November 23rd – This Day in Stock Market History

November 23rd, 1909 – Orville and Wilbur Wright go to work for the first time at their new company, the Wright Company.

The company was incorporated the day prior, and funded with $1,000,000 in start up capital.


Source: New York Times November 23rd, 1909

Orville Wright would estimate the company built 120 airplanes during the first 5 years of the company’s operations. In 1915 Wright Company would merge with the Glenn L. Martin Company, forming the Wright-Martin Company.

November 23rd, 1954 – The Dow Jones Industrial Average closes at 382.74, the first time it has closed above 381.17 since September 3rd 1929. The stock market has finally recovered from its pre-Great Depression peak after 25 years.

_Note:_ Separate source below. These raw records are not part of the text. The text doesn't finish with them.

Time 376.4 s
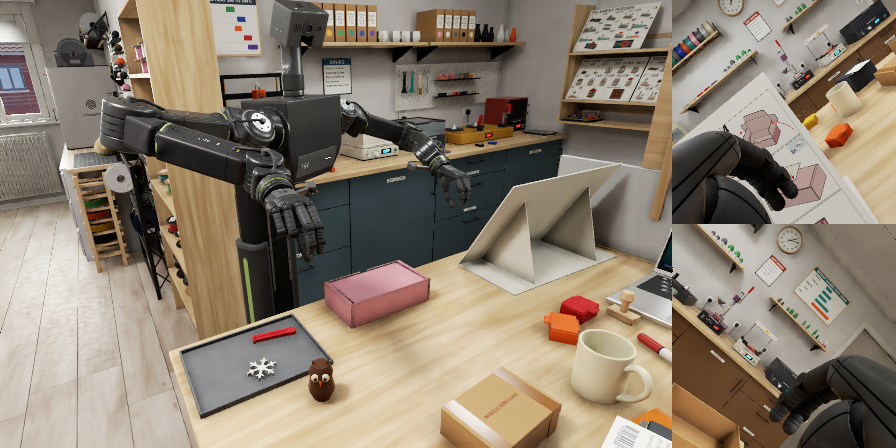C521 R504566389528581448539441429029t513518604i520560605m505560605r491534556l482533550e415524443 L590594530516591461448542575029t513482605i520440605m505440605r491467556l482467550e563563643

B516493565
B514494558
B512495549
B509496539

This remains the longest stretch in history for the Dow to make a new high. 

Chart courtesy of Macrotrends

Source: The Market’s Measure

Best November 23rd in Dow Jones Industrial Average History

1907 – Up 3.65%, 1.42 points.

Worst November 23rd in Dow Jones Industrial Average History

1932 – Down 5.84%, 3.69 points.

Read of the Day

The Concept of Dollar Cost Averaging

We all have fears that another 1929-like crash is coming. From late 1929 to 1932 the U.S. stock market fell nearly 90% and as we saw above it would take nearly 25 years for an investor to recover.

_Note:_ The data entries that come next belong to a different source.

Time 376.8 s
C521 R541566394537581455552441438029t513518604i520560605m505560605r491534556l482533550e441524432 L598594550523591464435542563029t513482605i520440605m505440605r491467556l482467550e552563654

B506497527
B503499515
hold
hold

But an investor in 1929 who kept their wits and actively invested during that time had a much shorter wait, in fact it turns out a major drop like we saw in 1929 was actually incredibly beneficial for a long term investor!

From the article linked above:

Consider someone in 1929 who invested $100 a month into that same stock index starting in 1929 for the next 10 years. This investor invested $100 whether the market was up 10% or down 90%. In fact, this investor would have had to have some guts to continue to buy the stock market all the way down. But it would pay off:

By 1939 this investor’s investment would have been worth more than $15,000! A gain of $5,000!

In this example, the investor would have lost money on some of their investments from early 1929, but because they still have money available to invest they are also able to buy the market at its lows!  This new investor buys every month, and ends up building a large position near the lows of the market. So a decade later when the stock market is recovering, they are in position to make a lot of money!

A disciplined, patient and persistent investor can make money even in the midst of the worst economic climate history has seen!

(The article also looks at examples of investors who dollar cost averaged through the 1999 tech bubble.)

Often we let the fear of a potential fall in the stock market prevent us from investing. “Stocks have gone up recently…I’m just going to wait until they drop before I invest” is something we have all heard or thought of ourselves. But the truth is these declines, even massive ones like that seen in the great depression can mean much less over the long term (and actually be beneficial!) for an investor who maintains discipline and continuously invests.

If a fear of a short term market loss is holding you up from investing today read this article and start a dollar cost averaging approach to your investments. You will thank yourself later.